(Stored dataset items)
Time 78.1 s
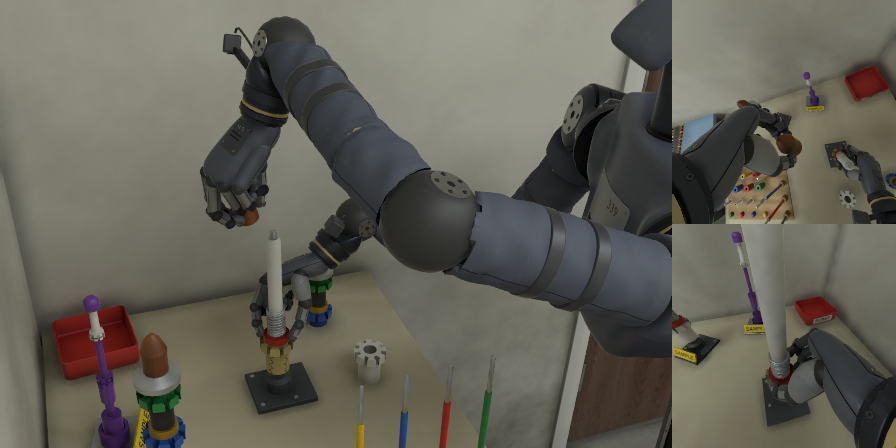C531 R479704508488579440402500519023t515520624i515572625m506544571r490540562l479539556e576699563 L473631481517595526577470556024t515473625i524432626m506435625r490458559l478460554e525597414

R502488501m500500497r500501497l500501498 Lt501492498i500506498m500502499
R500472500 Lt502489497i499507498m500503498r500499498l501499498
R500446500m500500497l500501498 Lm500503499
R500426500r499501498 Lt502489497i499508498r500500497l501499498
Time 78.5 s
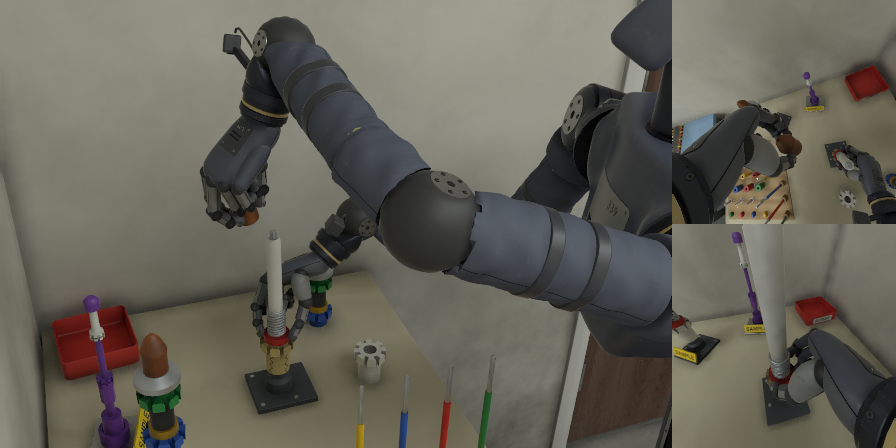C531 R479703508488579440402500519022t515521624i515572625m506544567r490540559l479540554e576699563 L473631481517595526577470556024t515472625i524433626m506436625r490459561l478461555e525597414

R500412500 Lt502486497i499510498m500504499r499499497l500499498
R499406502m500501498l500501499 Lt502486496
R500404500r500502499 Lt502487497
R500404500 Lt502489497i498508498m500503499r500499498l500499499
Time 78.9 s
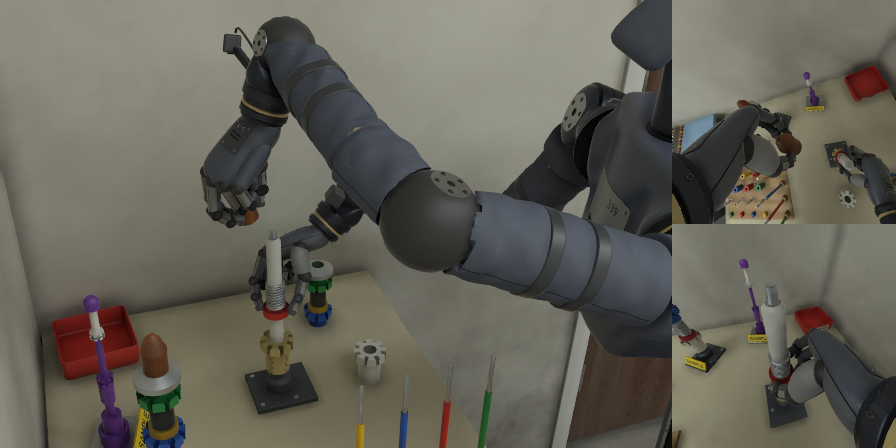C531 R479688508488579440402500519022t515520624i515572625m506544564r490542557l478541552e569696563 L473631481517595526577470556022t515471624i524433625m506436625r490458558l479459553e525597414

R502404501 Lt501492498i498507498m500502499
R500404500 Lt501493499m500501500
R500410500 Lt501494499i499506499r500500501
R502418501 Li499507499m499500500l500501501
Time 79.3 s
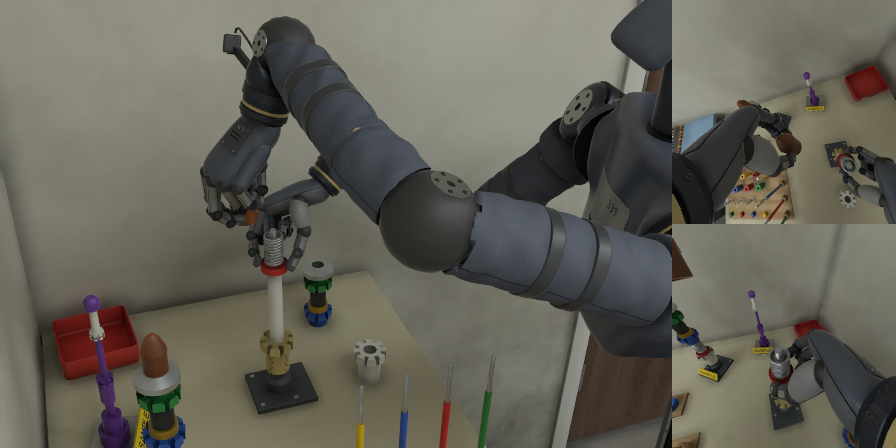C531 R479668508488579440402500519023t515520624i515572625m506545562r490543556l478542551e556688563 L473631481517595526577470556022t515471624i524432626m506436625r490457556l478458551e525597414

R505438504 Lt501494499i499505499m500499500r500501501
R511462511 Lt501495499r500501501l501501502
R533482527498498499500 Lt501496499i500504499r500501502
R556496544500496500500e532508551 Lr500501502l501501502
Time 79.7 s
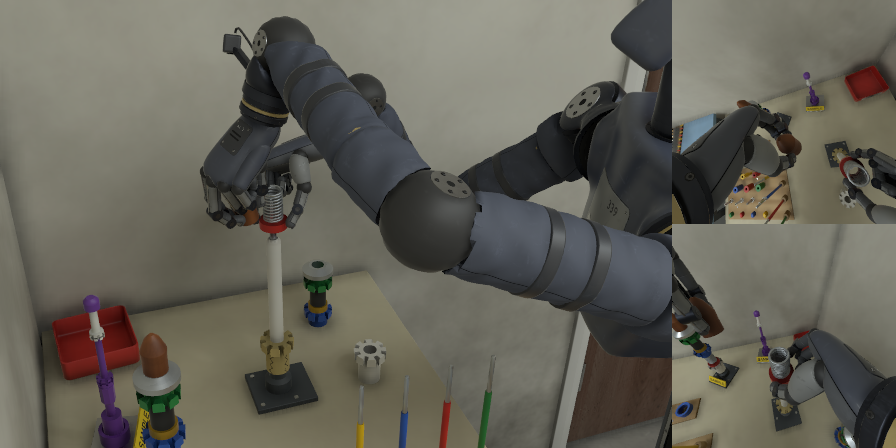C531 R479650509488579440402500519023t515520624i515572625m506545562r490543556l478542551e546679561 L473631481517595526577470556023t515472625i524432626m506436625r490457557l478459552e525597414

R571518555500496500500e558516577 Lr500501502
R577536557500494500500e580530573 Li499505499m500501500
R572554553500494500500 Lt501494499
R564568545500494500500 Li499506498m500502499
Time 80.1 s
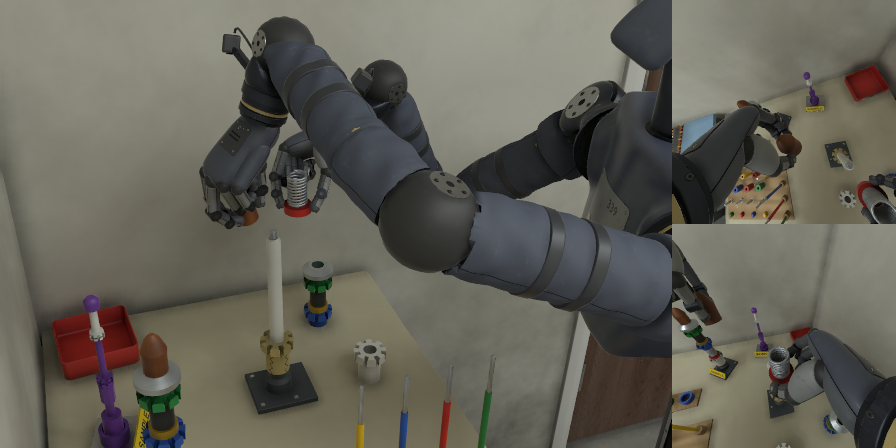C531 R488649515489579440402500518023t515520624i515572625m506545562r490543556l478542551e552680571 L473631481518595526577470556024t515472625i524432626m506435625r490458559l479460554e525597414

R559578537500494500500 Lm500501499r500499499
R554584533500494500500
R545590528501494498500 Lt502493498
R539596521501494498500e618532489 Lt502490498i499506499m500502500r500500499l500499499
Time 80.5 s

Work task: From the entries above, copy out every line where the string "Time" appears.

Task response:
Time 78.1 s
Time 78.5 s
Time 78.9 s
Time 79.3 s
Time 79.7 s
Time 80.1 s
Time 80.5 s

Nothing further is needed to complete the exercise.